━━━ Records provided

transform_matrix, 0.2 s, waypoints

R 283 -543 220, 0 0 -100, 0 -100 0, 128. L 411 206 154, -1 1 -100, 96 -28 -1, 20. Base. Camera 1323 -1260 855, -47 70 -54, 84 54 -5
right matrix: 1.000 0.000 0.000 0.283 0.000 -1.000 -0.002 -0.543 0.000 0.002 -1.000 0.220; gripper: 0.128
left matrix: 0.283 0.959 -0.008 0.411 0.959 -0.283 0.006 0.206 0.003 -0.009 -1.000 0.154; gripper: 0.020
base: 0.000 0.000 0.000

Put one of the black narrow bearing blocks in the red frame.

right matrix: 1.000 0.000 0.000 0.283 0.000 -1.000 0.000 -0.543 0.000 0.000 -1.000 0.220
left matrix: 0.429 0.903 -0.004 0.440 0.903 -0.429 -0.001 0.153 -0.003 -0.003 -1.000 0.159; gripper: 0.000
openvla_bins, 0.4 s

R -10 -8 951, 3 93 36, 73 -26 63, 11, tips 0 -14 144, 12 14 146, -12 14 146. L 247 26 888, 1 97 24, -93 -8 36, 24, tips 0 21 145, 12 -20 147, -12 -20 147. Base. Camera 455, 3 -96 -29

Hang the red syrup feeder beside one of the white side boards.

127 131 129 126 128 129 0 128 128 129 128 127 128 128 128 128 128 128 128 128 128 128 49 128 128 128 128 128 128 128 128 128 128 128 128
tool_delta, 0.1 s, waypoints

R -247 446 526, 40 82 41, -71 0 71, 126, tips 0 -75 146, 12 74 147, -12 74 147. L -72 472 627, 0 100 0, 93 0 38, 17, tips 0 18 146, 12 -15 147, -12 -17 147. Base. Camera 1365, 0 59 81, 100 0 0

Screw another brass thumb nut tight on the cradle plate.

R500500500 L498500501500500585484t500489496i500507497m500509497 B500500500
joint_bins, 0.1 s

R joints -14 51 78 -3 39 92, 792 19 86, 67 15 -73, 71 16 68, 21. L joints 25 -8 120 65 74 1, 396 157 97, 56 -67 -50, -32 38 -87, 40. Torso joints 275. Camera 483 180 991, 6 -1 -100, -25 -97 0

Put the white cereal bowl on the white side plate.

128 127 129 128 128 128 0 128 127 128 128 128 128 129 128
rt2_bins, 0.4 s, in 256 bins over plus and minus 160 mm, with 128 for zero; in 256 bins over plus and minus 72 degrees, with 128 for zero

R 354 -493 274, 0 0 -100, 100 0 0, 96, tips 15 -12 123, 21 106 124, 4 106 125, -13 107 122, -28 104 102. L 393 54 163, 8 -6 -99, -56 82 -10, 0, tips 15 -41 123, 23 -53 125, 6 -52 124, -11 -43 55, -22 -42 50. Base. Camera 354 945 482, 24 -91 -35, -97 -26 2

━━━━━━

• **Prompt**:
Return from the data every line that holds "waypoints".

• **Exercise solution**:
transform_matrix, 0.2 s, waypoints
tool_delta, 0.1 s, waypoints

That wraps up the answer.